Não se falou mais nisso, depois. E a vida continuou. De raro em raro, ele procurava ela, à noite, entre os lençóis. Ela ficava inerte, como uma morta. Ela fazia seu trabalho, e parecia nem perceber que ela não estava ali, realmente. Pareciam os dois mortos, a bem dizer da verdade. A vida voltou a ser o que sempre foi, o que na verdade, nunca deixou de ser. Marina ainda saia com homens à tarde, mas ao poucos foi parando, não via mais graça naquilo, não via mais graça em nada. Walter continuava distante, ausente, como sempre, como se não existisse. A relação de ambos com as crianças também era mecanica. Marina não amava os filhos, e sabia disso. Eles lhe eram indiferentes. Ela cozinhava, lavava roupa, dava de comer, de vez em quando falava amenidades, mas não tinha uma relação, eram como cães distantes, de rua, que ela cuidava. Não, não, pelos cães as pessoas sentem amor, então eles não eram como cães não. Eles eram apenas mais um compromisso, indiferente. Para Walter também, bem, Walter nunca estava lá, mesmo quando estava lá, Walter não existia... Nisso as crianças cresceram sozinhas, tomando conta de si mesmas. Eram como órfãs, mas com pai e mãe e casa. O tempo passou, e tudo continuou na mesma, como sempre foi. O tempo passou mesmo? Parece tudo tão igual... As crianças também cresceram, e por serem orfãs, se tornaram amigas. Foi Luisa Maria que deu as dicas para Waltinho conquistar sua primeira namorada, sobre os gostos de uma menina, e quando Luisa Maria menstruou pela primeira vez foi Waltinho que lhe acalmou do susto, e, pegando dinheiro do esconderijo do pai, marcou uma consulta com o médico para lhe explicar o que tava acontecendo. Cresceram sozinhas, as crianças. Brigavam também, e elas mesmas tomavam a iniciativa de se reconciliar - se não o fizessem, ninguem mais faria. E nisso foram crescendo.

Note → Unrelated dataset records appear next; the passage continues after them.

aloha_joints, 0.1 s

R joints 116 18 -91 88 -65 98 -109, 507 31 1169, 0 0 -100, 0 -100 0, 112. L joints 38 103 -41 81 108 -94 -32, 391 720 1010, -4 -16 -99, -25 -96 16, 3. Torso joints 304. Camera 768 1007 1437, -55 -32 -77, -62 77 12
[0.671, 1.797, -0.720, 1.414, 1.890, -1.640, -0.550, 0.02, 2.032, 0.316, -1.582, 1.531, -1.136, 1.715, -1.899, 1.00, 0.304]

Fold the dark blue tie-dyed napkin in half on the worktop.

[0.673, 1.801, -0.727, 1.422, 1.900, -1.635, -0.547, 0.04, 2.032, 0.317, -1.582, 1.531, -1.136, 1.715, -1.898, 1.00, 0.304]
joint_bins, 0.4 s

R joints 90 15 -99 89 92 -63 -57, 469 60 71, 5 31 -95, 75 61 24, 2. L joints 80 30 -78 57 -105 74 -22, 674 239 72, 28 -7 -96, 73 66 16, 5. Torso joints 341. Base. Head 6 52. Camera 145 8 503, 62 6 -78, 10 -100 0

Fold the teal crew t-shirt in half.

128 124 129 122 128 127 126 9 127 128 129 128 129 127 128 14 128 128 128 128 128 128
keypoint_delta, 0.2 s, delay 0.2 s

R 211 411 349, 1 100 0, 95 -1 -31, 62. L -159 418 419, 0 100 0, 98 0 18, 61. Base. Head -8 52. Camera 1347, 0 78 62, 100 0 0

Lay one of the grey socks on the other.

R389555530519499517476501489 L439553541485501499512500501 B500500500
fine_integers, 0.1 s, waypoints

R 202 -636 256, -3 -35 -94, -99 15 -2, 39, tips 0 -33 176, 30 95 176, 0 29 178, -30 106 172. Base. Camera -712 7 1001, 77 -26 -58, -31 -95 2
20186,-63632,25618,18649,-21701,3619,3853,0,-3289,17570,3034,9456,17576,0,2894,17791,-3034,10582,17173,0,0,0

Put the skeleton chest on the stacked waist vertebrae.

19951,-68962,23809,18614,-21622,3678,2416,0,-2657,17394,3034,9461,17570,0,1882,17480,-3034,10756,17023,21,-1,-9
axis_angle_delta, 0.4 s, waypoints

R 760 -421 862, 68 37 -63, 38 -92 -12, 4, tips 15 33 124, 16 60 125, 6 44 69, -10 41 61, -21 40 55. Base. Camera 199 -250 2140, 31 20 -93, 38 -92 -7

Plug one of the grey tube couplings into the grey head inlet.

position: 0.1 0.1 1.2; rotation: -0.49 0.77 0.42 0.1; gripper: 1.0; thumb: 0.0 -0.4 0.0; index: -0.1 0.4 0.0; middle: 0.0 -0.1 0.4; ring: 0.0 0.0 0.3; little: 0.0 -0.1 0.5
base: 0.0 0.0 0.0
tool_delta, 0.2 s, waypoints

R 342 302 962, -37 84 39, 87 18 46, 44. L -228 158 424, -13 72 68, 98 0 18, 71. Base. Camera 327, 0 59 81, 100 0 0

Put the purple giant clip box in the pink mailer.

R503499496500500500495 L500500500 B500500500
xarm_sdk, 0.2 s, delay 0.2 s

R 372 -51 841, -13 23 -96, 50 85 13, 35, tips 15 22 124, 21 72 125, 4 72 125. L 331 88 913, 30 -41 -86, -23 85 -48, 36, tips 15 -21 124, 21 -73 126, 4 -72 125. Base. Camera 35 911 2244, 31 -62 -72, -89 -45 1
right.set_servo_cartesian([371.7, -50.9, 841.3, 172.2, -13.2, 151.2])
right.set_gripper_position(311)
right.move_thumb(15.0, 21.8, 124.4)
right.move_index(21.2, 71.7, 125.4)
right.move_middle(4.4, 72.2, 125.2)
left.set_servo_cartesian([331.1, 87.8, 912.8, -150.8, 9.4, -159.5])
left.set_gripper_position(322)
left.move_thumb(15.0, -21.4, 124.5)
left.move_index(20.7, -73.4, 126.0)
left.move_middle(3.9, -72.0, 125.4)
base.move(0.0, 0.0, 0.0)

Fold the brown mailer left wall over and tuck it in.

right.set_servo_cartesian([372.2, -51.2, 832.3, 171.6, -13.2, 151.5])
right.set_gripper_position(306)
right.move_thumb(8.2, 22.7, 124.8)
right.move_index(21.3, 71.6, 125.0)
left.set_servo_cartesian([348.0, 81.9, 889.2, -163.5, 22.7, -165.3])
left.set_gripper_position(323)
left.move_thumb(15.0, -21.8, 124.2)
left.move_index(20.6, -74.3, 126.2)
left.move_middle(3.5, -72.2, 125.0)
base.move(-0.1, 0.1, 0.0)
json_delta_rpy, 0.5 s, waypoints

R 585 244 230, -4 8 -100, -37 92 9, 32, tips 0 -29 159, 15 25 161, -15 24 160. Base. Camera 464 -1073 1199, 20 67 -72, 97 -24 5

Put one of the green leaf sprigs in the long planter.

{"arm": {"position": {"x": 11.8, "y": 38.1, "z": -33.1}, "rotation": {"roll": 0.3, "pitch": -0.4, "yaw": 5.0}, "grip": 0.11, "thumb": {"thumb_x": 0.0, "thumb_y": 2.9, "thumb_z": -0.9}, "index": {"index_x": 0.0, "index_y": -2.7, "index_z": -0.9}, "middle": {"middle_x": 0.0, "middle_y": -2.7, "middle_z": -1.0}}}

"Ah, isso já faz tanto tempo" – resmunga Marina, ar pesado na voz. – "muitos anos".
As crianças correm pela casa enquanto Marina tenta preparar alguma coisa no fogão. Waltinho tem 11 anos e Luisa Maria tem 8 anos. Luisa Maria era o nome da avó de Walter e ele insistiu no nome, mesmo Marina não gostando, por que havia feito uma promessa. Marina acabou cedendo. É raro eles receberem alguém em casa, fora os amigos de futebol de Walter, mas vez por outra vem visita. Marli veio jantar na casa de Marina esta noite, e era isso que Marina se esforçava em cozinhar, enquanto tentava controlar as crianças. Marli era a melhor amiga de Marina, mas fazia muito tempo que não se viam, desde que Marli se casou com um estrangeiro e agora vivia viajando o mundo, junto com o marido, que ia a negócios. À noite, os dois casais jantaram. Marli elogiou Marina, disse que estava bonita. Marina sabia que era mentira, que era só gentileza de sua antiga amiga. Walter deu pulos na cadeira quando viu o jantar “Ah, hoje vamos ter comida boa. É a única coisa boa de receber visitas”. Marli não disse nada, por não saber o que falar. Marina acenou com a cabeça, pela falta de jeito e compostura do marido. Walter começou a contar para o marido de Marli como conquistou Marina falando de Borges, mesmo sem conhecer o dito-cujo. Ele sempre contava essa história para as pessoas, e ela odiava! “Não precisa ficar contando como você me enganou, está bem?” Mas Walter continuava “Eu ia ouvindo o que ela falava do tal João Luis Borges, e depois repetia..”. “Jorge!” – deu um grito Marina – “Jorge Luis Borges. Ao menos o nome fale direito!”. Marli percebeu que estava na hora de sair, despediram-se, beijinhos, promessas de se verem com mais freqüência.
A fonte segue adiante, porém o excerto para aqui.